Conflicts of Interest
The Company has adopted and implemented written compliance policies and procedures that are
designed to address conflicts of interest. The Company further mitigates conflicts primarily
through specific policies outlined in each fund’s respective governing documentation to act in the
best interests of our Funds and to disclose (potential) conflicts of interest to the Funds and its
investors.
Code of Ethics and Personal Trading
SCP strives to adhere to the highest industry standards of conduct based on principles of
professionalism, integrity, honesty and trust. In seeking to meet these standards, SCP has adopted
a Code of Ethics (the "Code"). The Code requires that all employees must act with competence,
dignity, integrity, and in an ethical manner when interfacing with the public, current or potential
investors, third-party service providers, and fellow employees. Employees must use reasonable
care and exercise independent judgment when conducting investment analysis, making investment
recommendations, making investment transactions, promoting SCP’s services, and engaging in
other professional activities. SCP expects all employees to adhere to the highest standards with
respect to any potential conflicts of interest with either the Funds or investors. As a fiduciary, SCP
must act in the Funds’ best interests.
The Code governs personal trading by SCP Access Persons, including that Access Persons disclose
their personal securities holdings and transactions to SCP on a periodic basis. SCP’s Code requires
employees to: 1) pre-clear certain personal securities transactions, 2) report personal securities
transactions on at least a quarterly basis, and 3) provide SCP with a detailed summary of certain
holdings (both initially upon commencement of employment and annually thereafter) over which
such employees have a direct or indirect beneficial interest. The Code also includes reporting
requirements and restrictions designed to supervise the giving or receiving of gifts and
entertainment, and employees' outside business activities. The Code also requires SCP and its
employees to pre-clear certain political donations. Also, policies and procedures for reporting,
investigating, and treating violations are included in the Code.

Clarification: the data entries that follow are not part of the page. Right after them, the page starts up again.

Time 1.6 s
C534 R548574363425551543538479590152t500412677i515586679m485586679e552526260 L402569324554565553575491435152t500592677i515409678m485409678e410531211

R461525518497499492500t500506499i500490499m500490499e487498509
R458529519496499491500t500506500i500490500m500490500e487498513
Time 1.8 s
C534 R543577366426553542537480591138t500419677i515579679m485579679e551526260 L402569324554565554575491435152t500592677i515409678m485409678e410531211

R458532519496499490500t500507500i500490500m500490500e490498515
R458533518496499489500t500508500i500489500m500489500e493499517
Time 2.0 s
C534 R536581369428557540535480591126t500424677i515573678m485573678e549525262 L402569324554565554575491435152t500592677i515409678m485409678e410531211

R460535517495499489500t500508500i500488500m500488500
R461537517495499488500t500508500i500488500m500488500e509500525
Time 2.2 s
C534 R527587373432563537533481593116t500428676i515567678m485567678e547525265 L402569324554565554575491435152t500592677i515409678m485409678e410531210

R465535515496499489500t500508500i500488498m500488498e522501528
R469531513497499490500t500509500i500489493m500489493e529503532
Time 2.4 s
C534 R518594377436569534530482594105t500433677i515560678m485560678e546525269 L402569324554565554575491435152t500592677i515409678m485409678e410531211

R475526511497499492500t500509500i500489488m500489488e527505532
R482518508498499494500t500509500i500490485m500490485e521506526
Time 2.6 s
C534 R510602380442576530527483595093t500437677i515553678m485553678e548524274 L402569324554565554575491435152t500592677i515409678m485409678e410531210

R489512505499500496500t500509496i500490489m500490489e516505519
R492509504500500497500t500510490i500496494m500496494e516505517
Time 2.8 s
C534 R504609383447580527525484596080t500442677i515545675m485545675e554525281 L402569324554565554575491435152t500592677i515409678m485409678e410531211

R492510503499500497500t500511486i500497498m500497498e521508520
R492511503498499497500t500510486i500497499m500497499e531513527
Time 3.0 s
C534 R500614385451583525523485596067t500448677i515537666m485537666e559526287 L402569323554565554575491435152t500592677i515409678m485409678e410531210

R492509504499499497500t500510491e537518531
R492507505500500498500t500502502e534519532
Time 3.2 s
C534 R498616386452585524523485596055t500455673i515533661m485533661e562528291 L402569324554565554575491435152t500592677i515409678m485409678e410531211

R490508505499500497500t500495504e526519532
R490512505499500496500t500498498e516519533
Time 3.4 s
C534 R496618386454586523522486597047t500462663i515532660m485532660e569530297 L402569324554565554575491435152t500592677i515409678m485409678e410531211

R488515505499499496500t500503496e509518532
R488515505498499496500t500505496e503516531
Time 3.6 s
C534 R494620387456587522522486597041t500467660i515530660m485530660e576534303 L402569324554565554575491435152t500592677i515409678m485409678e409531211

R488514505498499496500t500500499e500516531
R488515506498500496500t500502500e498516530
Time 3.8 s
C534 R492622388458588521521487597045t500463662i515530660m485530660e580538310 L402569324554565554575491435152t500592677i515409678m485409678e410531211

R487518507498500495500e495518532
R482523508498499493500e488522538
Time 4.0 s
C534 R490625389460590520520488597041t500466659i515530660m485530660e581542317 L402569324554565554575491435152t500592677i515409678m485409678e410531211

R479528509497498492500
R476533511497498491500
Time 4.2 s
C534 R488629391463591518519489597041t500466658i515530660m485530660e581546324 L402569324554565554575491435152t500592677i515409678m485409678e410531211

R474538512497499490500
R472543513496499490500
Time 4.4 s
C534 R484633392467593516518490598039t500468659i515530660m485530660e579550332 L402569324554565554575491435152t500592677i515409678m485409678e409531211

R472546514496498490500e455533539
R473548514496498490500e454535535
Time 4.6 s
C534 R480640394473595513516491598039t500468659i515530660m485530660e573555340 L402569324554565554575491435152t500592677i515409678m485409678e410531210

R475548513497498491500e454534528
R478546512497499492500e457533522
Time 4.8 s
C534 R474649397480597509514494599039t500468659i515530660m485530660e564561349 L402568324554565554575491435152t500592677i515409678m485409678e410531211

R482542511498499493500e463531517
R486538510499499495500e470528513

Investors may request a copy of the Code by contacting SCP at the address or telephone number
listed on the first page of this document.
SCP also maintains insider trading policies and procedures (the "Insider Trading Policies") that
are designed to prevent the misuse of material, non-public information. SCP’s personnel are
required to certify to their compliance with the Code, including the Insider Trading Policies, on a
periodic basis.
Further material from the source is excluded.